I apologize for the delayed response. From my perspective hgvs 1.2.3 giving

NP_004110.2:p.(Ser585_Asp586insGlyAspArgLeuLeuArgTerTerValLeuLeuArgTerPheGlnArgIleTerIleTerSerGlnMetGlyValSerLysArgLysPheArgValTer)

as an output might be the most incorrect way of representing this variant, echoing what @PeteCausey-Freeman stated above. I say this particularly due to continuing to list out inserted amino acids after the first termination is added. In that case, I would almost say that the original behavior of

NP_004110.2:p.(Asp586_Ser993delinsGlyAspArgLeuLeuArg)

would be preferred. I think in this case the HGVS rules might be taking the wrong approach. I am reaching out to them promptly. Please let me know if you have additional thoughts or if I can help out in any additional way.

reece commented 5 years ago

This question was raised on the HGVS Facebook page (sigh).

Facebook is a closed system (you have to have an account to view the page).
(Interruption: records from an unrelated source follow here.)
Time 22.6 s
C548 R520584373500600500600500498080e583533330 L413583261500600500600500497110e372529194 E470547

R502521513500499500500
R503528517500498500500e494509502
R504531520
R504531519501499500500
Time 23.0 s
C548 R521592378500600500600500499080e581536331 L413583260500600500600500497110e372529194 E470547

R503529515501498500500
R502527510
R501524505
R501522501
Here's the text:

Q: when I have variant LRG_457t1:c.1756_1757insGATCTGGGGATAGACTCCTTCGGTAATGAGTGCTT what is the correct #HGVS description for the predicted consequence at protein level; p.(Asp586_Ser993delinsGlySerGlyAspArgLeuLeuArg), p.(Ser585_Asp586insGlySerGlyAspArgLeuLeuArgTerTerValLeu) or p.(Asp586Glyfs*9)?
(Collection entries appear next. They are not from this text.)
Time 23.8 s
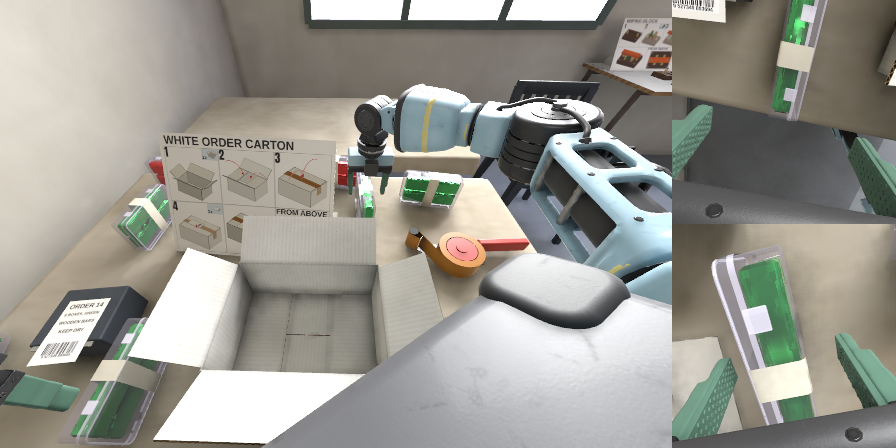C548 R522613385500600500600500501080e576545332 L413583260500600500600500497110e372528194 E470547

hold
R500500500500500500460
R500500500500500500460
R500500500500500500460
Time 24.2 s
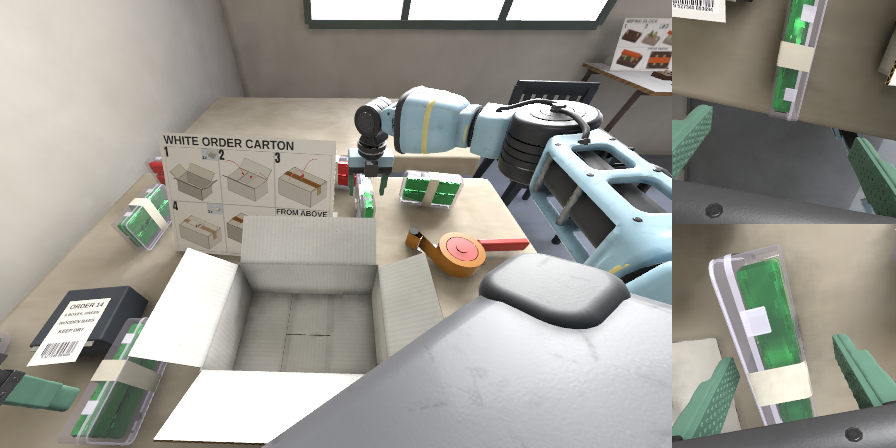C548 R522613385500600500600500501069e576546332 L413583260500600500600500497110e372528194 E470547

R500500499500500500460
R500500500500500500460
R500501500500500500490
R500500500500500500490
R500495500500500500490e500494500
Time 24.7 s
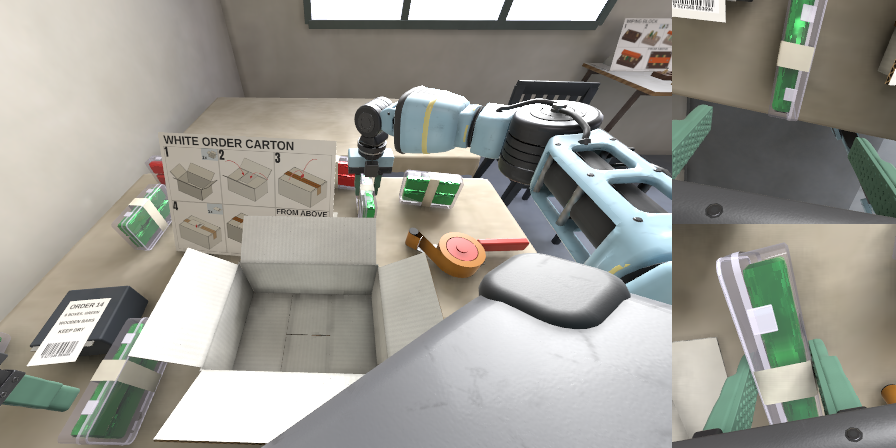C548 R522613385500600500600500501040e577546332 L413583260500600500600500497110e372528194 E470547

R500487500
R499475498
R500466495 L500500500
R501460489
A: according to #HGVS insertions containing a translation stop codon in the inserted sequence are described as an insertion, not as a deletion-insertion removing the entire C-terminal amino acid sequence. Therefore the correct description is p.(Ser585_Asp586insGlySerGlyAspArgLeuLeuArgTer). Note that amino acids encoded after the first termination codon are not listed.
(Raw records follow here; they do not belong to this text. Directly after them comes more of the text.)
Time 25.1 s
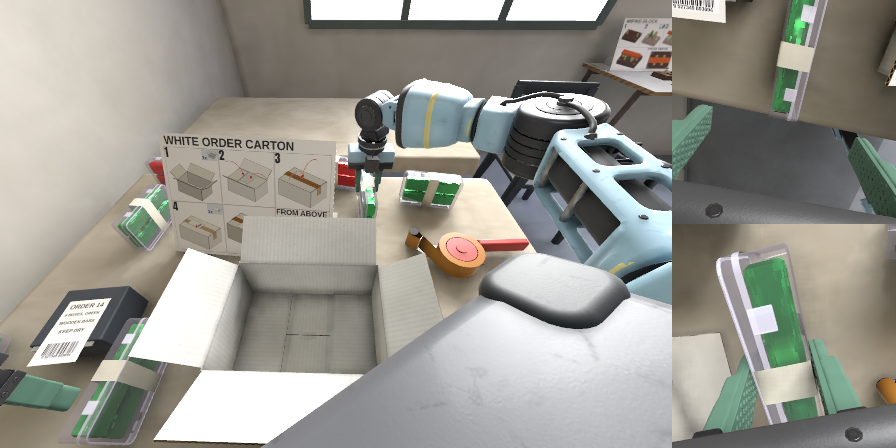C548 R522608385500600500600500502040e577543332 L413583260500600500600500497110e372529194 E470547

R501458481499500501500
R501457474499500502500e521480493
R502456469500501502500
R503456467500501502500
akeeeshi commented 5 years ago

I was just about to repost on this thread after the holidays. I actually posed this question to the HGVS group over email two months ago. They finally responded two days ago! Looks like they posted their response on FB as well.

@reece would you view it as a viable improvement to try and make these deletion/insertion generating early termination follow HGVS protocol within the package?

reece commented 5 years ago

Yes, we should implement what HGVS recommends here. That is, we should revert to the original behavior, but add Ter.

In rereading this thread, I realized that I was so focused on coordinates and ins v. delins that I overlooked the internal Ter in the insert. ☹️

github-actions[bot] commented 11 months ago

This issue is stale because it has been open 90 days with no activity. Remove stale label or comment or this will be closed in 7 days.

github-actions[bot] commented 11 months ago

This issue was closed because it has been stalled for 7 days with no activity.

reece commented 9 months ago

This issue was closed by stalebot. It has been reopened to give more time for community review. See biocommons coding guidelines for stale issue and pull request policies. This resurrection is expected to be a one-time event.

github-actions[bot] commented 6 months ago

This issue is stale because it has been open 90 days with no activity. Remove stale label or comment or this will be closed in 7 days.